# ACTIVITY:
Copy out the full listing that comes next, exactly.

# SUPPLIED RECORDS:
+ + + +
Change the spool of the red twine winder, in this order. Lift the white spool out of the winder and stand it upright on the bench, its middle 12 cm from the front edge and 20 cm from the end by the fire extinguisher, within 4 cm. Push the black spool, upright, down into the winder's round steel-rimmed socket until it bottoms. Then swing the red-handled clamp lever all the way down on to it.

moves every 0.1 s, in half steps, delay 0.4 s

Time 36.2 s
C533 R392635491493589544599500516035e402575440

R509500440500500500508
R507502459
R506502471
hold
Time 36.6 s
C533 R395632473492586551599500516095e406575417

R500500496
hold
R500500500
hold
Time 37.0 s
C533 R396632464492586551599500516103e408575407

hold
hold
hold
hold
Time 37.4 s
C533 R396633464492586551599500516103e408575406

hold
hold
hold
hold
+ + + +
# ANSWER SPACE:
Change the spool of the red twine winder, in this order. Lift the white spool out of the winder and stand it upright on the bench, its middle 12 cm from the front edge and 20 cm from the end by the fire extinguisher, within 4 cm. Push the black spool, upright, down into the winder's round steel-rimmed socket until it bottoms. Then swing the red-handled clamp lever all the way down on to it.

moves every 0.1 s, in half steps, delay 0.4 s

Time 36.2 s
C533 R392635491493589544599500516035e402575440

R509500440500500500508
R507502459
R506502471
hold
Time 36.6 s
C533 R395632473492586551599500516095e406575417

R500500496
hold
R500500500
hold
Time 37.0 s
C533 R396632464492586551599500516103e408575407

hold
hold
hold
hold
Time 37.4 s
C533 R396633464492586551599500516103e408575406

hold
hold
hold
hold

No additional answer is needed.